Par Alban Charles DAHOUI

Aux termes de la loi N°2017-06 du 29 Septembre 2017,  portant protection et promotion des droits des personnes handicapées en république du Bénin, est considérée comme personne handicapée, « toute personne qui présente une incapacité physique, mentale, intellectuelle ou sensorielle dont l’interaction avec diverses barrières peut faire obstacle à sa pleine et effective participation à la société sur la base de l’égalité avec les autres ». Généralement quel est l’état d’âme des parents de filles handicapées ?
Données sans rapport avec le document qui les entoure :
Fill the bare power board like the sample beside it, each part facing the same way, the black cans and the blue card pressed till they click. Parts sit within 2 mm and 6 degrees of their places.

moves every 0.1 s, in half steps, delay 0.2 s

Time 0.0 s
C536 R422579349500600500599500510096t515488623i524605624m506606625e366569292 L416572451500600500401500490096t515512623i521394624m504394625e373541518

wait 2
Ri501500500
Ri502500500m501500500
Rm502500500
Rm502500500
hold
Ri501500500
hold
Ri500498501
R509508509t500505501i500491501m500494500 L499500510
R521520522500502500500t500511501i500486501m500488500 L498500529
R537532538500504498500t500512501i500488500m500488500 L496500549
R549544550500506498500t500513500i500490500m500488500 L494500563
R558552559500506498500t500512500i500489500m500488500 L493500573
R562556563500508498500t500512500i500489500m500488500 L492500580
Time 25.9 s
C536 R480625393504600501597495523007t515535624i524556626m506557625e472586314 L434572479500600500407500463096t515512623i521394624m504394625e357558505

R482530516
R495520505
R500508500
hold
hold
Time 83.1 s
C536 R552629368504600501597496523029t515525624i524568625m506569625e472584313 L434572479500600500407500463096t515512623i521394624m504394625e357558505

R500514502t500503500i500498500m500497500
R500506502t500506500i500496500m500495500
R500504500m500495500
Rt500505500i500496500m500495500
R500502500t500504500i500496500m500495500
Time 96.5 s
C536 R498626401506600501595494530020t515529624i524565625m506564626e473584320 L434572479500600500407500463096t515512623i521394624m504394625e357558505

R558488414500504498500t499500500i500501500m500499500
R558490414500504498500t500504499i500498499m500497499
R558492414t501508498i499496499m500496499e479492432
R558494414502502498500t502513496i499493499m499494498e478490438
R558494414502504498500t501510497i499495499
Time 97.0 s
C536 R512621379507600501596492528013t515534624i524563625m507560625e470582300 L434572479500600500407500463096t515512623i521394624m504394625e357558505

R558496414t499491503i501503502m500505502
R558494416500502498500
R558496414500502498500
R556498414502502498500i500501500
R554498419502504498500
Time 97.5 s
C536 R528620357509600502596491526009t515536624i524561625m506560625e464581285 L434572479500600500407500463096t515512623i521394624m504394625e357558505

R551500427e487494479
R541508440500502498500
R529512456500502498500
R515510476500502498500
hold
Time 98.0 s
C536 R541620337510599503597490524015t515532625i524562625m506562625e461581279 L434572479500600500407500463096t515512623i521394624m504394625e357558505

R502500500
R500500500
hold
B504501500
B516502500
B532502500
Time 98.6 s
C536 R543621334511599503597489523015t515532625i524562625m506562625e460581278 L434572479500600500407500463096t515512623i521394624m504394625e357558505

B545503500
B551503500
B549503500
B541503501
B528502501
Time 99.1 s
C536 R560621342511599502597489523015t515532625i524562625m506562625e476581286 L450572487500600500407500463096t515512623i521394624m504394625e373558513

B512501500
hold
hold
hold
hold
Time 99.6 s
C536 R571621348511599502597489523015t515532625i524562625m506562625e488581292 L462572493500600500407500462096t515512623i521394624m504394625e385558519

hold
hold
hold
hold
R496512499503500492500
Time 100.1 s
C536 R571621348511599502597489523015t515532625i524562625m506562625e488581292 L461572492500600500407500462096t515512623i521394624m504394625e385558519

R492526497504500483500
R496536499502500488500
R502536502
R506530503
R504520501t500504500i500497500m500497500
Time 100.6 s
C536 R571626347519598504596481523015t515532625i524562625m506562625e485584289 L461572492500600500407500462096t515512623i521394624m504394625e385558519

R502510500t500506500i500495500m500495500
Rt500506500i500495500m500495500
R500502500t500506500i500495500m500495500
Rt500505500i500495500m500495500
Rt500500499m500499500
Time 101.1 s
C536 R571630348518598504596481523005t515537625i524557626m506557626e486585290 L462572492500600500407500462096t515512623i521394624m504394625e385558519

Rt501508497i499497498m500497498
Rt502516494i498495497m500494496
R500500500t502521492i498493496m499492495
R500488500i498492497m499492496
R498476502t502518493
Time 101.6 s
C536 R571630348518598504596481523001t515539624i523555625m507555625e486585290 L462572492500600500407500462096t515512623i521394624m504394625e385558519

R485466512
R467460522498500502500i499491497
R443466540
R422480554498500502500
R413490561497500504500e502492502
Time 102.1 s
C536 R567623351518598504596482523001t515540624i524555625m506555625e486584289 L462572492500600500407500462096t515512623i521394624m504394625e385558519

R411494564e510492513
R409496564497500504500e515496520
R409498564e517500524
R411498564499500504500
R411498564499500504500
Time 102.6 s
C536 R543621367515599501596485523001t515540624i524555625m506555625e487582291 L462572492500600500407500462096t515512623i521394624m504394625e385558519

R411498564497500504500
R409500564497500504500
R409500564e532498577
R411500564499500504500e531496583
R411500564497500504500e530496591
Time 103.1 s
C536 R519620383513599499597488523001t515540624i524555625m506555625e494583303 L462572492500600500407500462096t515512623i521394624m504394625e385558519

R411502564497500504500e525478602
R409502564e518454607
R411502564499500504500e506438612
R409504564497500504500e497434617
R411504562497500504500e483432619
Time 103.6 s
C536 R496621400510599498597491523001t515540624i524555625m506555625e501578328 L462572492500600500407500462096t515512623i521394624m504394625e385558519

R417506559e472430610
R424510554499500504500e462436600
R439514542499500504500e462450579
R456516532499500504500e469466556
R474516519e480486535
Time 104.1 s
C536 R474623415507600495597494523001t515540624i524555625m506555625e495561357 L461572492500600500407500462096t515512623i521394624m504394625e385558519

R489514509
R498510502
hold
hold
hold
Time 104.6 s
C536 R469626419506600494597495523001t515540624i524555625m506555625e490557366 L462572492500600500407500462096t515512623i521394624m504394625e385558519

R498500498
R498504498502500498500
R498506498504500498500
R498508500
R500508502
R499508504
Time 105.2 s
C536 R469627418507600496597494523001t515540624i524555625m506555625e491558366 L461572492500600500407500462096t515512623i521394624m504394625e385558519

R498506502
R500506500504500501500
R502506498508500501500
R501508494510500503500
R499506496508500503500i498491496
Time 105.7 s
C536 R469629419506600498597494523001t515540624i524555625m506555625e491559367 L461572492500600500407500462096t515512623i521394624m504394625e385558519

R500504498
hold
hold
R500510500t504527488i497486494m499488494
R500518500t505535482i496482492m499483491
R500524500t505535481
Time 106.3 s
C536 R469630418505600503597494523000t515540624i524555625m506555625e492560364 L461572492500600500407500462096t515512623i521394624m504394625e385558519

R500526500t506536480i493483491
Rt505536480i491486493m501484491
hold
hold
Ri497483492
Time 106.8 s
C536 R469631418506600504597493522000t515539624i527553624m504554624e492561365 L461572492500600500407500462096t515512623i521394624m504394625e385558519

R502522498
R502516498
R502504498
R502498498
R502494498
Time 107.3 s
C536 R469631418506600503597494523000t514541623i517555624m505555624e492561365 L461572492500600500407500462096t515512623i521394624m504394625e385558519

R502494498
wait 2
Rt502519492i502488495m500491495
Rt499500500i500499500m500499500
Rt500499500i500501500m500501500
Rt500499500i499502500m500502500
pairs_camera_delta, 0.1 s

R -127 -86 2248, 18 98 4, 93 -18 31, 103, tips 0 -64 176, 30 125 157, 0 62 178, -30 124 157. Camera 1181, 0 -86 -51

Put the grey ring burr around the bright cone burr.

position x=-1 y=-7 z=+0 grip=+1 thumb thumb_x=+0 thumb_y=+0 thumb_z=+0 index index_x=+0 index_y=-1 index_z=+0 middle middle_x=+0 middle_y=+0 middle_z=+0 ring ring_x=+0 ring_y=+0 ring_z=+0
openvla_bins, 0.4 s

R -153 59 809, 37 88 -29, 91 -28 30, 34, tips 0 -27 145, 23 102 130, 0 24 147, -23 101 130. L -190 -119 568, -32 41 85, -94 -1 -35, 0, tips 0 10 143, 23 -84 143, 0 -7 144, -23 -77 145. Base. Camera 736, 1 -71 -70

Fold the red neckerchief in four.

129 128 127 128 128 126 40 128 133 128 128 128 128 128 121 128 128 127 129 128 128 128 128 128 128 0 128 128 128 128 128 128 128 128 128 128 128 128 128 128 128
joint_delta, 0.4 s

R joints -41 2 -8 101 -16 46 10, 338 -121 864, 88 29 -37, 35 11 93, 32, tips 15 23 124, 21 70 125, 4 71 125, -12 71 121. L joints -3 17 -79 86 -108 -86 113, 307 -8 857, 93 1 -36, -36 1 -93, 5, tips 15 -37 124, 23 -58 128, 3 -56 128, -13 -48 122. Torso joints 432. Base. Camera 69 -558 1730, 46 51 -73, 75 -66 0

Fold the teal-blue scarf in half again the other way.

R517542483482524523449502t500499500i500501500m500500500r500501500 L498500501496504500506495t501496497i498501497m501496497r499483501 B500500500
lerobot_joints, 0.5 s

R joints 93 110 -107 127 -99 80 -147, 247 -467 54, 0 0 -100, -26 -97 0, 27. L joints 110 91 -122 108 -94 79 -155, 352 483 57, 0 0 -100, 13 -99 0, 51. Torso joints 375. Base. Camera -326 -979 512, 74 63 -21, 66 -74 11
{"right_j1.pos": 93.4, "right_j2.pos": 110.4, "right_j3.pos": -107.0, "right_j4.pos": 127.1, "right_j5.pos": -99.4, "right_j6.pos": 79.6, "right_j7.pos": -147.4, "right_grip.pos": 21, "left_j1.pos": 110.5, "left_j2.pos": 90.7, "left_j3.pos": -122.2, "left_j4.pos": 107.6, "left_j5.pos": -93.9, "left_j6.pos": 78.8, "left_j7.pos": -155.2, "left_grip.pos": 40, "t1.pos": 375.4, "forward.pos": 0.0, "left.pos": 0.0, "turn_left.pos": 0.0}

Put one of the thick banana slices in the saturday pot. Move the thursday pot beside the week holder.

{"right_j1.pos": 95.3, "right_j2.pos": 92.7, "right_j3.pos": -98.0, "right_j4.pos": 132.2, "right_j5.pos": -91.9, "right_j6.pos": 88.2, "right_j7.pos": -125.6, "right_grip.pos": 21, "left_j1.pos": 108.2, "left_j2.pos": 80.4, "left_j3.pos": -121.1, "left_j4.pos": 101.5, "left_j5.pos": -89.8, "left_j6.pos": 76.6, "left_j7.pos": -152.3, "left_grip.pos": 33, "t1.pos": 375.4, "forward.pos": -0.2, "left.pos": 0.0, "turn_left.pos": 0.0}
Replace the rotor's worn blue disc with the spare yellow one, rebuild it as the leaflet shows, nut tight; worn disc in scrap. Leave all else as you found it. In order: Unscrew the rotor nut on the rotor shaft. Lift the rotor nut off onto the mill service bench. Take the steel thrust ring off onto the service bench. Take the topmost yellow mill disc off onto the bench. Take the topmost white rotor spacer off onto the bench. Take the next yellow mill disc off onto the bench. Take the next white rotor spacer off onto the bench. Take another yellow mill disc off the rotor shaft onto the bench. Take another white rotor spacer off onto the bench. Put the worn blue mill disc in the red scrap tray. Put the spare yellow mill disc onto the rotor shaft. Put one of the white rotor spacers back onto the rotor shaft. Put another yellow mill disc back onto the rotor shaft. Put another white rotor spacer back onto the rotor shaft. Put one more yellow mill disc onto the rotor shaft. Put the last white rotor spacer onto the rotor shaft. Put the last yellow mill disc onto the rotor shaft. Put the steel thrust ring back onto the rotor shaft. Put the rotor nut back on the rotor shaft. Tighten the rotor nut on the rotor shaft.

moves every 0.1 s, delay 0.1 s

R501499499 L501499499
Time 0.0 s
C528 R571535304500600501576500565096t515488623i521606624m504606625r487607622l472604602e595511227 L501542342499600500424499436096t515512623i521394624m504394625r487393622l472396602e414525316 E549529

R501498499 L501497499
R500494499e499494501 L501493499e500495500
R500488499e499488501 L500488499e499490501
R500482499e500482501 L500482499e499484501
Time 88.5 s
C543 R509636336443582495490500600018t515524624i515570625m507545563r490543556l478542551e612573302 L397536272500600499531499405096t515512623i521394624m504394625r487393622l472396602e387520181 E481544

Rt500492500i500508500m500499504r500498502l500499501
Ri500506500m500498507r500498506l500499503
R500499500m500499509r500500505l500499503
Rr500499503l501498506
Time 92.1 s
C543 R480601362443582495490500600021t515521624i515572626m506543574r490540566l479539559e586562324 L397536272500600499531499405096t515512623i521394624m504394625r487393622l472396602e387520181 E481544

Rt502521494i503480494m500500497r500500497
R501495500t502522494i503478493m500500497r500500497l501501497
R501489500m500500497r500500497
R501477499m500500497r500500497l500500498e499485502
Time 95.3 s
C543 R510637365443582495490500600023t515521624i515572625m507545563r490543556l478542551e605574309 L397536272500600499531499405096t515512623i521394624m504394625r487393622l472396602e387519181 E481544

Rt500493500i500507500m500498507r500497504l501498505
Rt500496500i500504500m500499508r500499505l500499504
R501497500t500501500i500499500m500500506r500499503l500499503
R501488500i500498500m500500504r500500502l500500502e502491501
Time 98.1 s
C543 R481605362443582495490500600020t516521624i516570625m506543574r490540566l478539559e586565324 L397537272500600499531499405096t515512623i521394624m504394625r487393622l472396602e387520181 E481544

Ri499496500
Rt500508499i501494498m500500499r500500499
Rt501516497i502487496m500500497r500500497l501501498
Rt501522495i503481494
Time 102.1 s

Les parents ont tendance à nier et à rejeter la sexualité de leur enfant handicapé 

Le handicap quel qu’il soit, constitue pour la plupart des parents une lourde charge à porter, surtout si ceux-ci ne bénéficient d’aucun accompagnement ou assistance psychologique et social. Les filles affectées par une déficience ne sont très souvent pas perçues par leurs propres parents comme des êtres qu’un homme pourrait désirer ; qu’un homme voudrait avoir comme épouse. Beaucoup se disent intérieurement « qui voudra d’elle ? » ; « Qui accepterait convolé en noce avec elle ?». Raphaëlle PERETIE, psychologue clinicienne, psychanalyste, dans son ouvrage intitulé Le corps sexuel chez l’enfant handicapé, paru aux éditions l’Esprit du temps, affirme que « les parents ont tendance à nier et à rejeter la sexualité de leur enfant handicapé : celle-ci se présente souvent pour un père ou une mère comme quelque chose d’impensable ». Or quand le handicap n’affecte pas les organes reproducteurs de la fille, l’on peut constater qu’à l’âge de la puberté sa poitrine se développe, son postérieur s’arrondit, bref son corps subit les modifications morphologiques et les menstrues apparaissent. Dès lors, elle attire des regards masculins. Seulement, en raison de son handicap, rares sont les garçons qui osent s’afficher en sa compagnie. Rares sont ceux qui se comportent comme voulant d’elle. Parfois même, ces prétendants tapis dans l’ombre se moquent d’elle. Et c’est dans l’ombre que l’ensemencement de la jeune fille est effectué. Du jour au lendemain, les parents découvrent que leur fille qui selon eux, n’intéresse par les garçons, a été non seulement désiré, mais enceinté de surcroit. Qui en est l’auteur ? Qui t’a fait ça ? Des questions qui n’auront peut-être jamais de réponse. Car l’auteur de la grossesse même s’il venait à être identifier par la fille déficiente, nie souvent avoir eu des rapports sexuels avec elle. Sa ligne de défense est axée sur le fait que la fille n’a pas ‘’ tous ses sens’’, et qu’on ne saurait se fier à ce qu’elle dit. Dans le cadre de cette enquête nous avons recueilli quelques témoignages confirmant cet état de chose.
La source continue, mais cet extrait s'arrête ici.